When the little party arrive, he is suspicious and irritable, and, of course, soon excommunicated. Then, as he stands in disconsolate anger, looking over the garden fence at the gay group making dandelion chains, and playing baby house under the trees, he wonders why he is not like other children. He wishes he were different, and yet he does not know what to do. He looks around, and every thing is blooming and bright. His little bed of flowers is even brighter and sweeter than ever before, and a new rose is just opening on his rosebush.

There goes pussy, too, racing and scampering, with little Ellen after her, in among the alleys and flowers; and the birds are singing in the trees; and the soft winds brush the blossoms of the sweet pea against his cheek; and yet, though all nature looks on him so kindly, he is wretched.

Let us now change the scene. Why is that crowded assembly so attentive—so silent? Who is speaking? It is our old friend, the little disconsolate schoolboy. But his eyes are flashing with intellect, his face fervent with emotion, his voice breathes like music, and every mind is enchained.

Again, it is a splendid sunset, and yonder enthusiast meets it face to face, as a friend. He is silent—rapt—happy.
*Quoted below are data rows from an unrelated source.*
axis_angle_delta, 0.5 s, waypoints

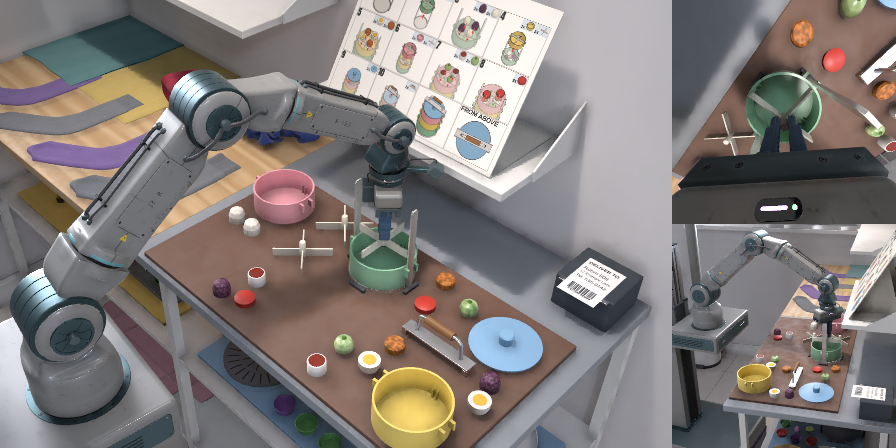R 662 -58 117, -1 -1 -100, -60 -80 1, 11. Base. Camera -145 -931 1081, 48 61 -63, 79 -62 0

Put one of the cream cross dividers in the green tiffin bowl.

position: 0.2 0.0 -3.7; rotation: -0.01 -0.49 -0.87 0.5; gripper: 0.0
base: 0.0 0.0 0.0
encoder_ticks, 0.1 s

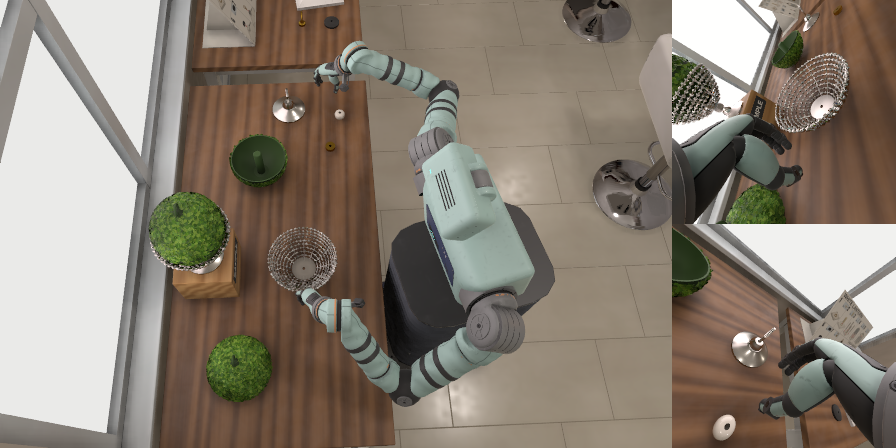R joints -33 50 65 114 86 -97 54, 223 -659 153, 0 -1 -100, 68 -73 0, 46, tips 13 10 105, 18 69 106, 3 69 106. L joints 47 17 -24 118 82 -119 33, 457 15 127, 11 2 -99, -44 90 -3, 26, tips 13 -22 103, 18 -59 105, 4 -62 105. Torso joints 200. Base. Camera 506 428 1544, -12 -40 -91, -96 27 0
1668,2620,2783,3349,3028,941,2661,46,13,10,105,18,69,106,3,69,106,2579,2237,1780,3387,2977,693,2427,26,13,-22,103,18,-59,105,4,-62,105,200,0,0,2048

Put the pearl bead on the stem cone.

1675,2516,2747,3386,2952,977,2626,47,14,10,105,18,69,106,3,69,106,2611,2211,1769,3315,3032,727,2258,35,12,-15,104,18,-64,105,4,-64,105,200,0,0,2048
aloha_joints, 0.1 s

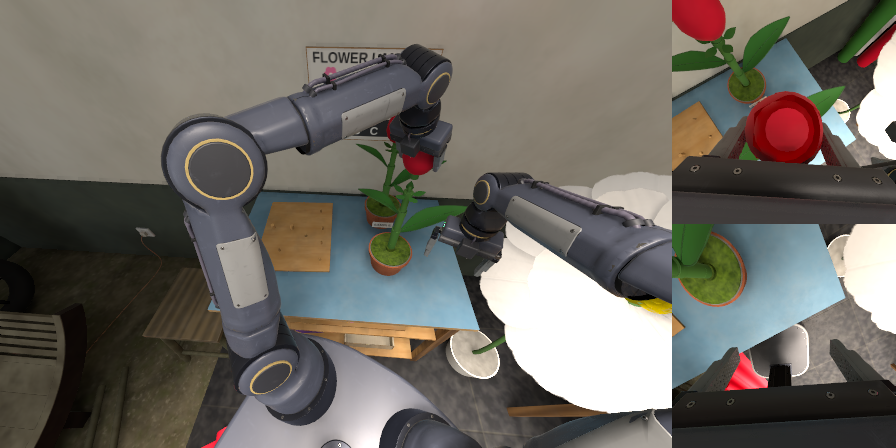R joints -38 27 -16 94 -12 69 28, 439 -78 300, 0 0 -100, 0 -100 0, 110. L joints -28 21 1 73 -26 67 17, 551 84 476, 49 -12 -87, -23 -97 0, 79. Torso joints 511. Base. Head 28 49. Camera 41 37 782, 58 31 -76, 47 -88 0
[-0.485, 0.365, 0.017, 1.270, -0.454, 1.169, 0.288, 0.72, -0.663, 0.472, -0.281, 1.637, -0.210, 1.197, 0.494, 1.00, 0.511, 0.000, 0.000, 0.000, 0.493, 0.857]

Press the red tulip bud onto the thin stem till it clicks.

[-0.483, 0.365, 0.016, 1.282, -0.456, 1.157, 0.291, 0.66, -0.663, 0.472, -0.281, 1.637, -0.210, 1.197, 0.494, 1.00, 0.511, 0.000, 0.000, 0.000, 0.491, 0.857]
He feels the poetry which God has written; he is touched by it, as God meant that the feeling spirit should be touched.

Again, he is watching by the bed of sickness, and it is blessed to have such a watcher! anticipating every want; relieving, not in a cold, uninterested way, but with the quick perceptions, the tenderness, the gentleness of an angel.

Follow him into the circle of friendship, and why is he so loved and trusted? Why can you so easily tell to him what you can say to no one else besides? Why is it that all around him feel that he can understand, appreciate, be touched by all that touches them?

And when heaven uncloses its doors of light, when all its knowledge, its purity, its bliss, rises on the eye and passes into the soul, who then will be looked on as the one who might be envied—he whocan, or he whocannot feel?